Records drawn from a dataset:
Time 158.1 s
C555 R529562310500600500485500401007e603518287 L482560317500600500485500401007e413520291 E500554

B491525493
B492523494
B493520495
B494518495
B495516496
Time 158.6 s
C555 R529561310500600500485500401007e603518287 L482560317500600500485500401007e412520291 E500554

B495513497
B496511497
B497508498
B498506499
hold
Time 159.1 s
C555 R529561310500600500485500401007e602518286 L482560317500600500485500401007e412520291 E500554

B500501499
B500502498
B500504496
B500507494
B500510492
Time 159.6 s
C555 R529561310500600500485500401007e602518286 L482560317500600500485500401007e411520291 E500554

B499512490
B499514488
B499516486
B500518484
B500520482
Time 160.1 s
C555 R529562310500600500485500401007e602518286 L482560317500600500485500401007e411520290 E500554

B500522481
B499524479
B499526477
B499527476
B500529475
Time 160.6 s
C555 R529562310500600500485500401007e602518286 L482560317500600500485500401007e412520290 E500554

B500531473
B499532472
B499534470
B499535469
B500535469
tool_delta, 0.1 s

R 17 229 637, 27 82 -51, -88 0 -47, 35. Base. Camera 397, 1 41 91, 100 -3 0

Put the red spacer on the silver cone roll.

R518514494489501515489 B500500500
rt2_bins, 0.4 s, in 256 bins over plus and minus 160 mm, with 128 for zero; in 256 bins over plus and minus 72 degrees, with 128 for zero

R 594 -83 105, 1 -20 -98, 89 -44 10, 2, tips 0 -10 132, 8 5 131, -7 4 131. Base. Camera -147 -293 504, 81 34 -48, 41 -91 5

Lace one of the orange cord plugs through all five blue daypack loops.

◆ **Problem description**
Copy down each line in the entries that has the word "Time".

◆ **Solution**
Time 158.1 s
Time 158.6 s
Time 159.1 s
Time 159.6 s
Time 160.1 s
Time 160.6 s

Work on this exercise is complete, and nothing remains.